Всю ночь Усимацу не мог сомкнуть глаз. Лёжа в постели, он всё время думал об отце и о Рэнтаро. Гинноскэ же сразу захрапел. Как завидовал Усимацу, глядя на спокойное лицо товарища, его безмятежному сну! Среди ночи он вдруг тихонько встал с постели, засветил поярче слабо горевшую лампу и принялся писать письмо Рэнтаро. Он решил соблюдать осторожность и даже такое обычное письмо, выражавшее лишь сочувствие по поводу болезни, хотел написать втайне от всех. По временам Усимацу прерывал письмо и поглядывал на Гинноскэ. Тот спал крепко, его большой рот был открыт, как у рыбы, вытащенной из воды.
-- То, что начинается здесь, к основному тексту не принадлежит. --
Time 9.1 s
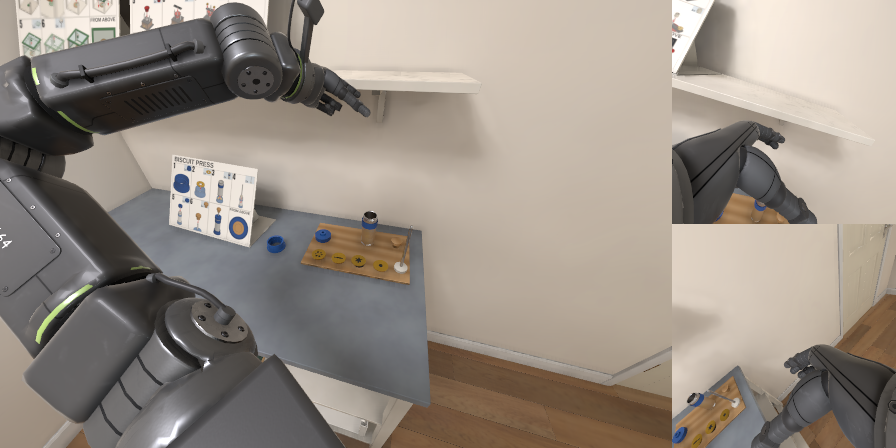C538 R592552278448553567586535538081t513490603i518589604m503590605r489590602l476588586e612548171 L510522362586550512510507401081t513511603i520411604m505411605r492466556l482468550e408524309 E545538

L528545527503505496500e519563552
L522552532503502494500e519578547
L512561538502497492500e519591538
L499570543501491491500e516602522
Усимацу был немного знаком с Рэнтаро. Он несколько раз встречался с ним, а в этом году два или три раза обменялся письмами. Но Рэнтаро считал Усимацу просто расположенным к нему знакомым, ему и в голову не приходило, что Усимацу такого же происхождения, как и он сам. А Усимацу не решался открыть свою тайну. Поэтому он чувствовал себя скованным, и многое из того, что переполняло его душу, в письме осталось невысказанным. Отчего он так преклоняется перед Рэнтаро? Если б только он мог объяснить одно это, писать об остальном и не понадобилось бы. Если б можно было это сделать! Но он не мог, и в этом была его слабость. Письмо получилось самое обыкновенное. Когда он написал в конце: «Иноко Рэнтаро от Сэгавы Усимацу», — ему показалось, что он обманул свою совесть. Усимацу швырнул кисточку, спрятал письмо и опять забрался в холодную постель. Но стоило ему смежить глаза, как сразу же начинались страшные видения, и он просыпался.

Утром в школу прибежал Сё-дурак из Рэнгэдзи; ему нужно было непременно видеть Усимацу. На вопрос школьного служителя: «Зачем?» — Сёта твердил: «Мне нужно передать ему лично». Когда Усимацу спустился в вестибюль, Сёта протянул ему телеграмму. Усимацу поспешно развернул её. В ней кратко сообщалось, что скончался отец. Усимацу, потрясённый, не веря своим глазам, прочитал телеграмму снова. Сомнений не было, это было сообщение о смерти отца. И стояла подпись дяди из Нэцу. Дядя просил: «Приезжай немедленно».